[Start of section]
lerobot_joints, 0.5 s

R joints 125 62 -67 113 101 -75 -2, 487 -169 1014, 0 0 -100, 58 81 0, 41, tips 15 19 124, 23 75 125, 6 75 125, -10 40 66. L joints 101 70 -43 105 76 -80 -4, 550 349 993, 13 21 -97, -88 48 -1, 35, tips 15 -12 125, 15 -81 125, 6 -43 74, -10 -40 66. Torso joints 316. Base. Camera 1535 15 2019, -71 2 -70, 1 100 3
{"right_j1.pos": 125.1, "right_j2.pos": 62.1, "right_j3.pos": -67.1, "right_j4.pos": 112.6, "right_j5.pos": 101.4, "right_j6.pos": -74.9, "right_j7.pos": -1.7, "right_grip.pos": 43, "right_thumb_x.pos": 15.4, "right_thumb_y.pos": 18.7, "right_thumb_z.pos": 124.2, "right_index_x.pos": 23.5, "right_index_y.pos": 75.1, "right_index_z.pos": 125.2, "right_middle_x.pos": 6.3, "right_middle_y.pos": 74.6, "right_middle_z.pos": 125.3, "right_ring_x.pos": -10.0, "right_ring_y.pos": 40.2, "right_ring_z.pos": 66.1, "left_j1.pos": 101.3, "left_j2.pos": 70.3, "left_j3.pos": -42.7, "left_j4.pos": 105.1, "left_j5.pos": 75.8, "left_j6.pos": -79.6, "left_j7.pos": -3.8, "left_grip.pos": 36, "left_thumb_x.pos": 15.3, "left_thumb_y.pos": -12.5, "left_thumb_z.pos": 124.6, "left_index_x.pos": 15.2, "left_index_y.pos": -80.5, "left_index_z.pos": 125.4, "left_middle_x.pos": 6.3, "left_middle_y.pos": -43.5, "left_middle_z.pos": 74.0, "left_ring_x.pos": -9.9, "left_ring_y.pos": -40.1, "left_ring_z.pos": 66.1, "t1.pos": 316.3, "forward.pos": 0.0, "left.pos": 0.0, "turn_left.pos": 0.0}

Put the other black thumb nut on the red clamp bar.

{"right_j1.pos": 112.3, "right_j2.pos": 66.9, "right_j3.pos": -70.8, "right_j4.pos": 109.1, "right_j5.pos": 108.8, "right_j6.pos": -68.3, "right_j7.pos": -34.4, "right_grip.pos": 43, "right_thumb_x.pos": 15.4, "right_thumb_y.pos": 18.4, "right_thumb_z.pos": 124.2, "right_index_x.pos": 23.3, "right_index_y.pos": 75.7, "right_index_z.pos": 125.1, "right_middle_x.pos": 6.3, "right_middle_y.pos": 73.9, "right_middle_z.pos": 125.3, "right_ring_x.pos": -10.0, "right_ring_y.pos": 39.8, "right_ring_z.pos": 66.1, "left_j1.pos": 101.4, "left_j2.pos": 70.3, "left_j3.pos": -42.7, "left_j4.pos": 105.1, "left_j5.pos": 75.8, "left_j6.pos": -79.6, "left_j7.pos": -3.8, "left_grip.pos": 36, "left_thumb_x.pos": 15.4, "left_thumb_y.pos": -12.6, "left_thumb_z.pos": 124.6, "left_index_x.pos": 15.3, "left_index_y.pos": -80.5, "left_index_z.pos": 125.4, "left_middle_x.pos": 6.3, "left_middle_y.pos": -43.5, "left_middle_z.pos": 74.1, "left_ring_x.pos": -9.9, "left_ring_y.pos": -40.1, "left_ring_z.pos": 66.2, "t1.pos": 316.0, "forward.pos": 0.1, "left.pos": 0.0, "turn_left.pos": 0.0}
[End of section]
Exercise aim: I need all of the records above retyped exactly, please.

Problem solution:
lerobot_joints, 0.5 s

R joints 125 62 -67 113 101 -75 -2, 487 -169 1014, 0 0 -100, 58 81 0, 41, tips 15 19 124, 23 75 125, 6 75 125, -10 40 66. L joints 101 70 -43 105 76 -80 -4, 550 349 993, 13 21 -97, -88 48 -1, 35, tips 15 -12 125, 15 -81 125, 6 -43 74, -10 -40 66. Torso joints 316. Base. Camera 1535 15 2019, -71 2 -70, 1 100 3
{"right_j1.pos": 125.1, "right_j2.pos": 62.1, "right_j3.pos": -67.1, "right_j4.pos": 112.6, "right_j5.pos": 101.4, "right_j6.pos": -74.9, "right_j7.pos": -1.7, "right_grip.pos": 43, "right_thumb_x.pos": 15.4, "right_thumb_y.pos": 18.7, "right_thumb_z.pos": 124.2, "right_index_x.pos": 23.5, "right_index_y.pos": 75.1, "right_index_z.pos": 125.2, "right_middle_x.pos": 6.3, "right_middle_y.pos": 74.6, "right_middle_z.pos": 125.3, "right_ring_x.pos": -10.0, "right_ring_y.pos": 40.2, "right_ring_z.pos": 66.1, "left_j1.pos": 101.3, "left_j2.pos": 70.3, "left_j3.pos": -42.7, "left_j4.pos": 105.1, "left_j5.pos": 75.8, "left_j6.pos": -79.6, "left_j7.pos": -3.8, "left_grip.pos": 36, "left_thumb_x.pos": 15.3, "left_thumb_y.pos": -12.5, "left_thumb_z.pos": 124.6, "left_index_x.pos": 15.2, "left_index_y.pos": -80.5, "left_index_z.pos": 125.4, "left_middle_x.pos": 6.3, "left_middle_y.pos": -43.5, "left_middle_z.pos": 74.0, "left_ring_x.pos": -9.9, "left_ring_y.pos": -40.1, "left_ring_z.pos": 66.1, "t1.pos": 316.3, "forward.pos": 0.0, "left.pos": 0.0, "turn_left.pos": 0.0}

Put the other black thumb nut on the red clamp bar.

{"right_j1.pos": 112.3, "right_j2.pos": 66.9, "right_j3.pos": -70.8, "right_j4.pos": 109.1, "right_j5.pos": 108.8, "right_j6.pos": -68.3, "right_j7.pos": -34.4, "right_grip.pos": 43, "right_thumb_x.pos": 15.4, "right_thumb_y.pos": 18.4, "right_thumb_z.pos": 124.2, "right_index_x.pos": 23.3, "right_index_y.pos": 75.7, "right_index_z.pos": 125.1, "right_middle_x.pos": 6.3, "right_middle_y.pos": 73.9, "right_middle_z.pos": 125.3, "right_ring_x.pos": -10.0, "right_ring_y.pos": 39.8, "right_ring_z.pos": 66.1, "left_j1.pos": 101.4, "left_j2.pos": 70.3, "left_j3.pos": -42.7, "left_j4.pos": 105.1, "left_j5.pos": 75.8, "left_j6.pos": -79.6, "left_j7.pos": -3.8, "left_grip.pos": 36, "left_thumb_x.pos": 15.4, "left_thumb_y.pos": -12.6, "left_thumb_z.pos": 124.6, "left_index_x.pos": 15.3, "left_index_y.pos": -80.5, "left_index_z.pos": 125.4, "left_middle_x.pos": 6.3, "left_middle_y.pos": -43.5, "left_middle_z.pos": 74.1, "left_ring_x.pos": -9.9, "left_ring_y.pos": -40.1, "left_ring_z.pos": 66.2, "t1.pos": 316.0, "forward.pos": 0.1, "left.pos": 0.0, "turn_left.pos": 0.0}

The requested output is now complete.